Barış ve Demokrasi Partisi (BDP) üyelerini yanı sıra insan hakları savunucularının da aralarında olduğu 152 kişinin yargılandığı KCK davasını izlemek üzere Diyarbakır'a giden Uluslararası İnsan Hakları Federasyonu (FIDH) heyeti, tutuklu 104 sanığın "masumiyet karinesi" ilkesine bağlı olarak serbest bırakılmalarını istedi.
İnsan Hakları Derneği (İHD) İstanbul Şubesi'nde bugün düzenlenen toplantıda, FIDH Başkanı Souhayr Belhassen, "Davada, 18 aydır tutuklu bulunan sanıklar da dahil olmak üzere avukatları da dava dosyalarına ulaşamıyor. Tutuklanmaları, masumiyet karinesine aykırıdır. İddianame son derece dengesiz" dedi.
Belhassen: "Adalet Bakanı verdiği sözü tutmadı"
Belhassen, tutuklananların serbest bırakılmaları ve savcılığın ileri sürdüğü iddialara ilişkin kanıtları getirmesi gerektiğini belirterek, "Bu tür davaların sürdüğü bir atmosfer bizim için ağır. Türkiye, bu konularda önlem almazsa barışı sağlaması mümkün değildir" diye konuştu.
İHD'nin cezaevlerine ilişkin verilerini de paylaşan Belhassen, şunları söyledi:
"Türkiye'deki cezaevlerinin kapasitesi 65 bin kişilik iken bugün cezaevlerinde 122 bin insan bulunuyor. Bu da beraberinde sağlık, barınma ve beslenme sorunlarını getiriyor. Kanser gibi ciddi sağlık sorunu bulunan hastaların sayısı ise 90, 13'ünün de ölüm aşamasına geldiğini biliyoruz."

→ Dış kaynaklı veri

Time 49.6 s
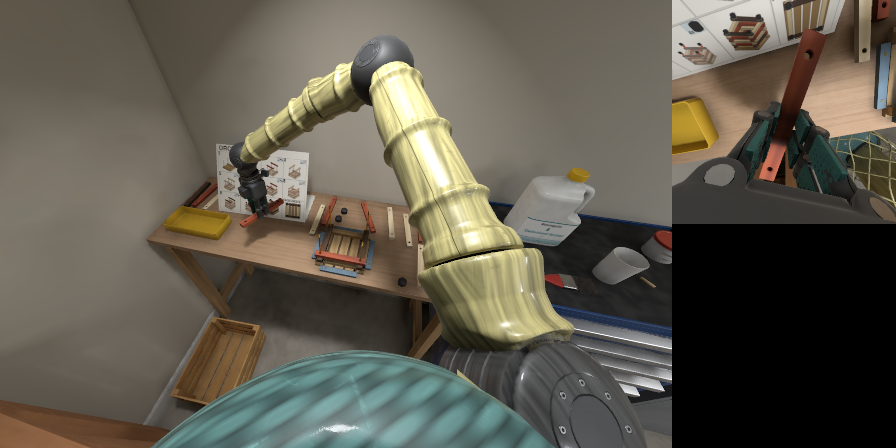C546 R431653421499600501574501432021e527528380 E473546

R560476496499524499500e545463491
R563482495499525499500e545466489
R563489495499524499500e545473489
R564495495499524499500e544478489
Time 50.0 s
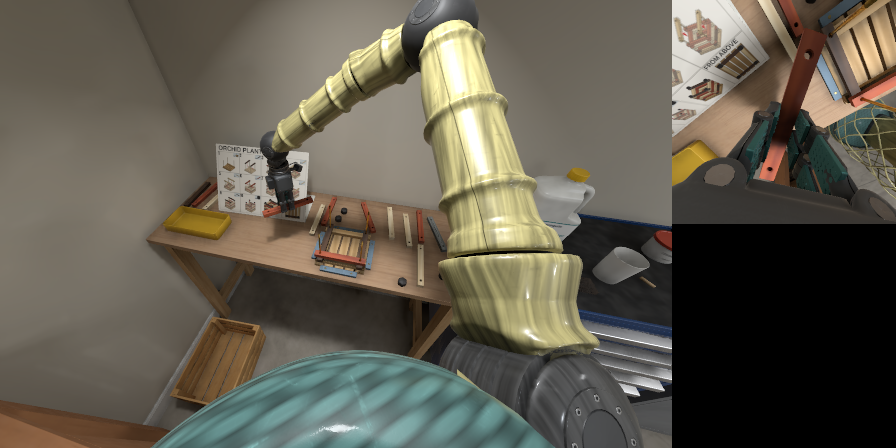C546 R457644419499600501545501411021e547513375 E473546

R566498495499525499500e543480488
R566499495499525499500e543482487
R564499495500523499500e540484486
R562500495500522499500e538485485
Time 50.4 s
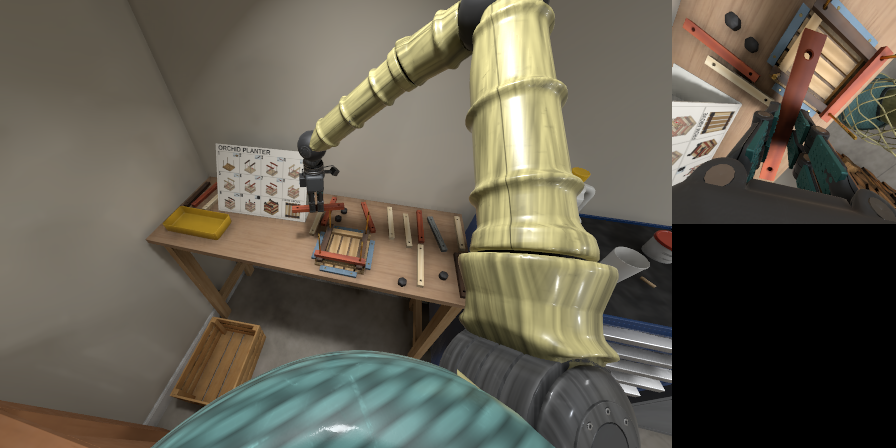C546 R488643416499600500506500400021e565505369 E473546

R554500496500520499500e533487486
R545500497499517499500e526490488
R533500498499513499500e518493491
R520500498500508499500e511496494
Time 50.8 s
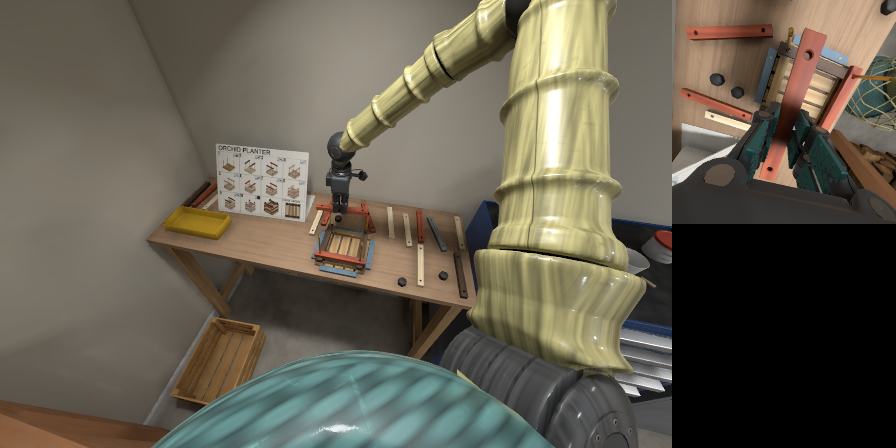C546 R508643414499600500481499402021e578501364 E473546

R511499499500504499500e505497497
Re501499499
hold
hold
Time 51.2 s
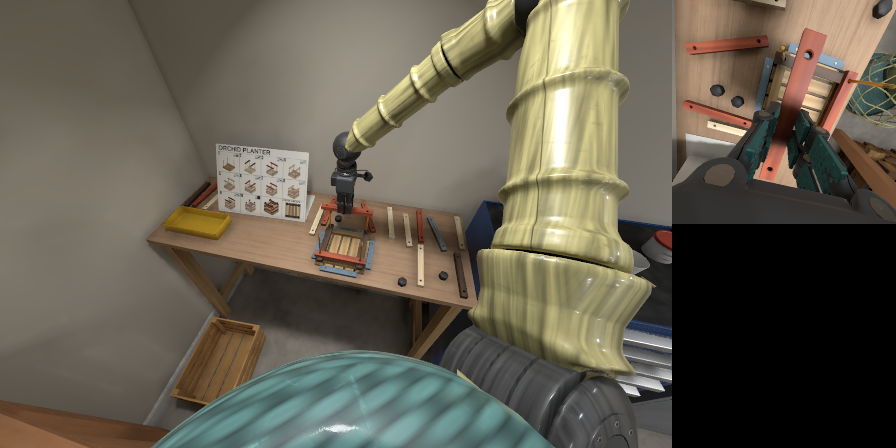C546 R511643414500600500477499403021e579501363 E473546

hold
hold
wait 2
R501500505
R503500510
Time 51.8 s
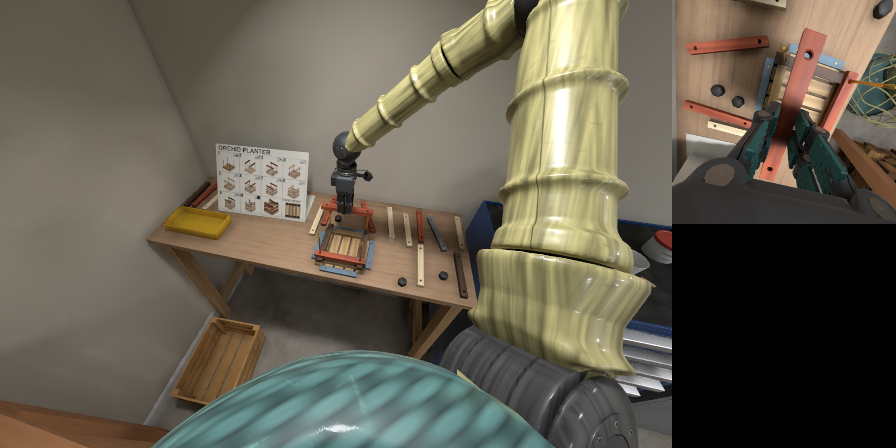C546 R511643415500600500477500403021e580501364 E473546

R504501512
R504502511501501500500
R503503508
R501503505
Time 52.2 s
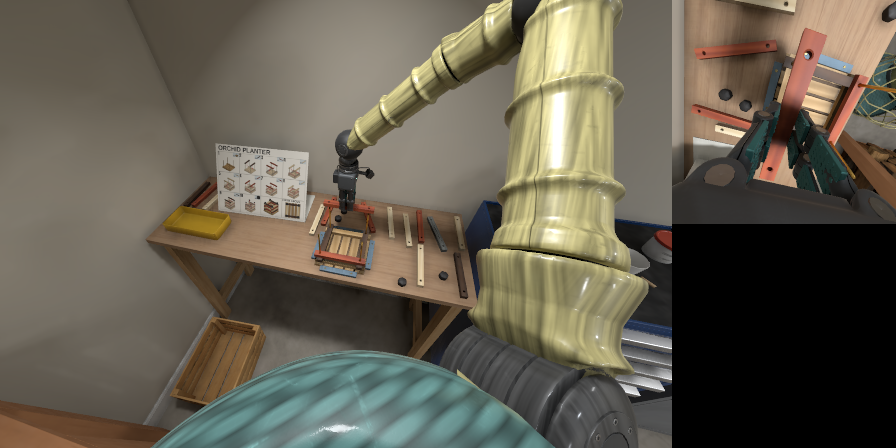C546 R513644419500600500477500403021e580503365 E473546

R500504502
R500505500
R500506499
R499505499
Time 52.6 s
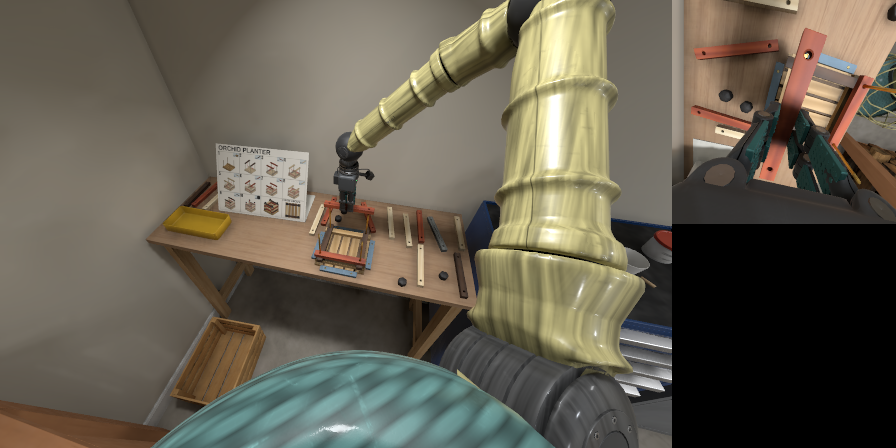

Adalet Bakanı Sadullah Ergin ile yaptıkları görüşmede, ciddi sağlık sorunu bulunan bu hastaların serbest bırakılmaları gerektiğini kendisine ilettiğini belirten Belhassen, "Bana hastayı ziyaret edeceğim konusunda söz vermişti. Ancak bu söz tutulmadı" dedi.
Belhassen, KCK davasındaki tutukluların serbest bırakılması talebinde bulunduğu Bakan Ergin'den "Biz, teröristlerin eylemlerine karşı Türk vatandaşlarının güvenliğini korumakla görevliyiz. Masum iki imamımız bombalı saldırıda öldü" şeklinde yanıt aldığını söyledi. Belhassen, Türkiye'de 2005 yılından bu yana işkencede de bir artış yaşandığını sözlerine ekledi.
Pradel: "Fikri, suçla suçluyoruz"
FIDH'in avukatlarından Martin Pradel de KCK davasında Avrupa Birliği'nin (AB) ilgisizliğini kınadıklarını söyledi.
"Tutuklular hangi suçlardan tutuklu olduklarını bilmediklerinden kendileriyle ilgili iddialara karşı çıkacak gerekçeleri de mevcut bulunmuyor. Fikri, suçla suçluyoruz."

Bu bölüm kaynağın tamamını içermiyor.